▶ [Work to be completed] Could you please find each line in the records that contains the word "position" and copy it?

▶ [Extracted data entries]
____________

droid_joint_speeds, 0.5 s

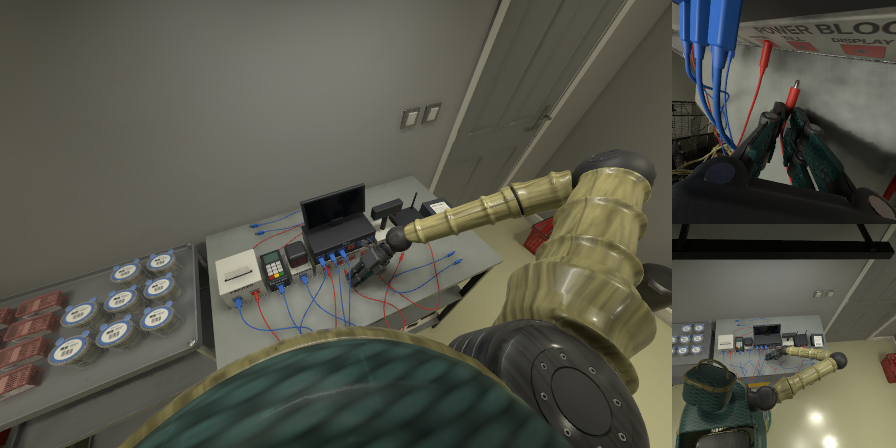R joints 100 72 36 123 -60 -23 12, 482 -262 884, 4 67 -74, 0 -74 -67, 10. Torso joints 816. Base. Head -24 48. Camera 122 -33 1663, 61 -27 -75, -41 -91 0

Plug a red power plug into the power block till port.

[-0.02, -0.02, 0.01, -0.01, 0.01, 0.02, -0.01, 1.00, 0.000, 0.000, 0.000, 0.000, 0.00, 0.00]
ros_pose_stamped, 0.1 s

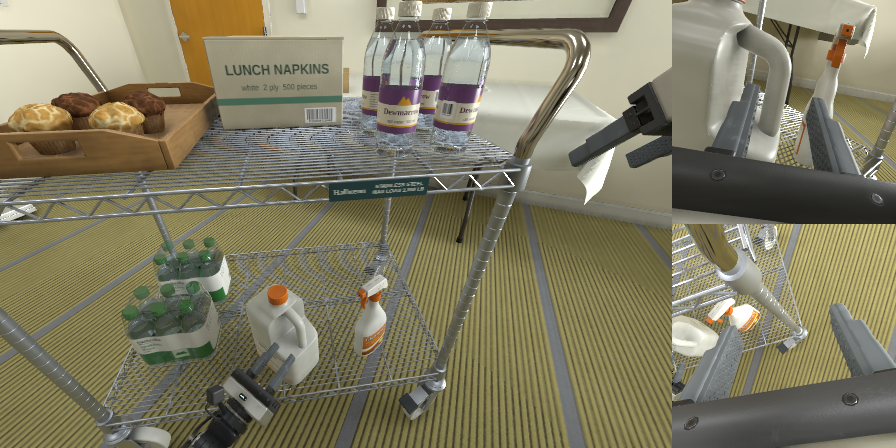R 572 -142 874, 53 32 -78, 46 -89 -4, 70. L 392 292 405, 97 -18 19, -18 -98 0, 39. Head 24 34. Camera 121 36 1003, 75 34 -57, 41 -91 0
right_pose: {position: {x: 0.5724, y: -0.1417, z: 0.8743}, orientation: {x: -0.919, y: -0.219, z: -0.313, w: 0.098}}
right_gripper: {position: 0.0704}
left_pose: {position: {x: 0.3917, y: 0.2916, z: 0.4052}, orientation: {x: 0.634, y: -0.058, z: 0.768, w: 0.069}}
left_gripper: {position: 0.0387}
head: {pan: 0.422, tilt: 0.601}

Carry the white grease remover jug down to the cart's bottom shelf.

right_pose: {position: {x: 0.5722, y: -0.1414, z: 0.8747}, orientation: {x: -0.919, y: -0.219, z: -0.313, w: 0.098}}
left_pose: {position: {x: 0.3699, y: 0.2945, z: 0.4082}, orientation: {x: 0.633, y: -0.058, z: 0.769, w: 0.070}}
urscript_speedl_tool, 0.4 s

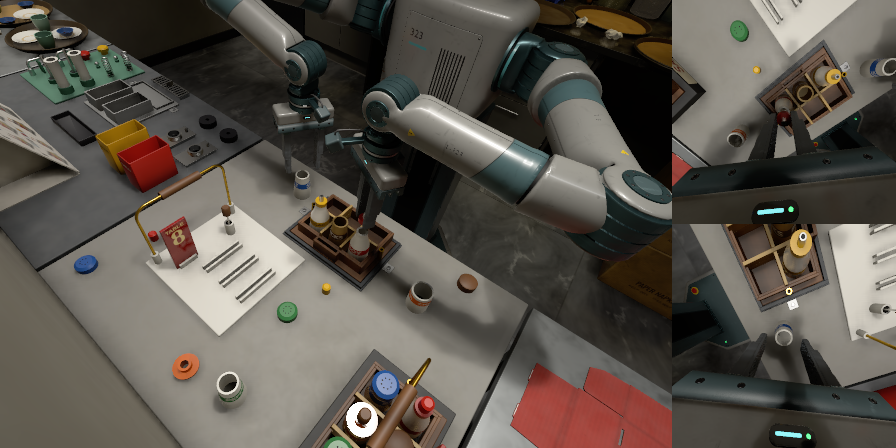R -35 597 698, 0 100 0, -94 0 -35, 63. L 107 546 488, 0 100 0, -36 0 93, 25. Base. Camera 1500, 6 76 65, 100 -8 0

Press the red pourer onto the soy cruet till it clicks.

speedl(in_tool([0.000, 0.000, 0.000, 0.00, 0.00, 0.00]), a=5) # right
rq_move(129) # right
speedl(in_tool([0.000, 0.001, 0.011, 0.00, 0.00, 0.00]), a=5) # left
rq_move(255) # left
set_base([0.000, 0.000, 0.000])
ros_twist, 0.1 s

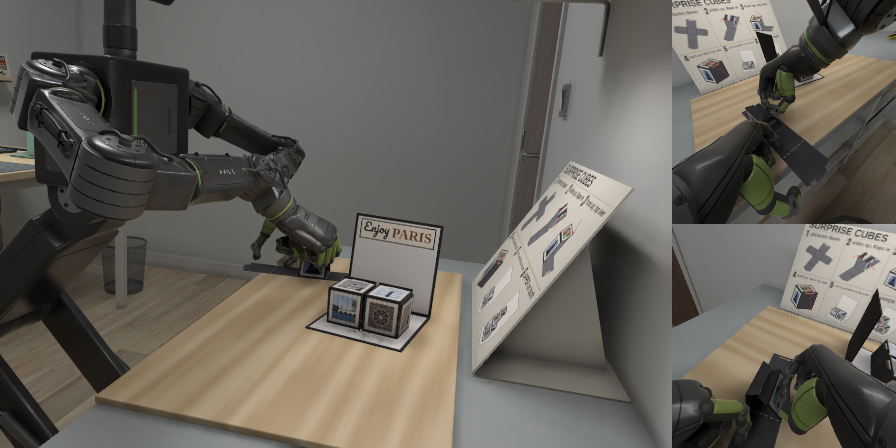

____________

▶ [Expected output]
right_pose: {position: {x: 0.5724, y: -0.1417, z: 0.8743}, orientation: {x: -0.919, y: -0.219, z: -0.313, w: 0.098}}
right_gripper: {position: 0.0704}
left_pose: {position: {x: 0.3917, y: 0.2916, z: 0.4052}, orientation: {x: 0.634, y: -0.058, z: 0.768, w: 0.069}}
left_gripper: {position: 0.0387}
right_pose: {position: {x: 0.5722, y: -0.1414, z: 0.8747}, orientation: {x: -0.919, y: -0.219, z: -0.313, w: 0.098}}
left_pose: {position: {x: 0.3699, y: 0.2945, z: 0.4082}, orientation: {x: 0.633, y: -0.058, z: 0.769, w: 0.070}}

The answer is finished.